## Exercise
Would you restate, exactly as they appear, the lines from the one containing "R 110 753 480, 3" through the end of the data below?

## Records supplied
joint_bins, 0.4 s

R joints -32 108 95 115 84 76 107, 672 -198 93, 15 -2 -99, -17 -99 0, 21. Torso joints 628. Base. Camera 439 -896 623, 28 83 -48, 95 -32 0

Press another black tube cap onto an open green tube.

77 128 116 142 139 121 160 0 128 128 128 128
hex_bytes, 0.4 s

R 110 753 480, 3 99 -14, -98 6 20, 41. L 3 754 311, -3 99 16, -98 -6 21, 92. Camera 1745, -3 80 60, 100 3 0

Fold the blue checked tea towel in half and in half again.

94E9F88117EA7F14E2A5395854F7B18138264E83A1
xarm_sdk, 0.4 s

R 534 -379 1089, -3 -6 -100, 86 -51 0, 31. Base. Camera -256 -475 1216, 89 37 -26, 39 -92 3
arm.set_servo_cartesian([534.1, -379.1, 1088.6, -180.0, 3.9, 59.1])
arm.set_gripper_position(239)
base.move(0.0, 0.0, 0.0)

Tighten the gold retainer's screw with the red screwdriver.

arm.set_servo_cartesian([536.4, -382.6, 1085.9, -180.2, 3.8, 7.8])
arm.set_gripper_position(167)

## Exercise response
R 110 753 480, 3 99 -14, -98 6 20, 41. L 3 754 311, -3 99 16, -98 -6 21, 92. Camera 1745, -3 80 60, 100 3 0

Fold the blue checked tea towel in half and in half again.

94E9F88117EA7F14E2A5395854F7B18138264E83A1
xarm_sdk, 0.4 s

R 534 -379 1089, -3 -6 -100, 86 -51 0, 31. Base. Camera -256 -475 1216, 89 37 -26, 39 -92 3
arm.set_servo_cartesian([534.1, -379.1, 1088.6, -180.0, 3.9, 59.1])
arm.set_gripper_position(239)
base.move(0.0, 0.0, 0.0)

Tighten the gold retainer's screw with the red screwdriver.

arm.set_servo_cartesian([536.4, -382.6, 1085.9, -180.2, 3.8, 7.8])
arm.set_gripper_position(167)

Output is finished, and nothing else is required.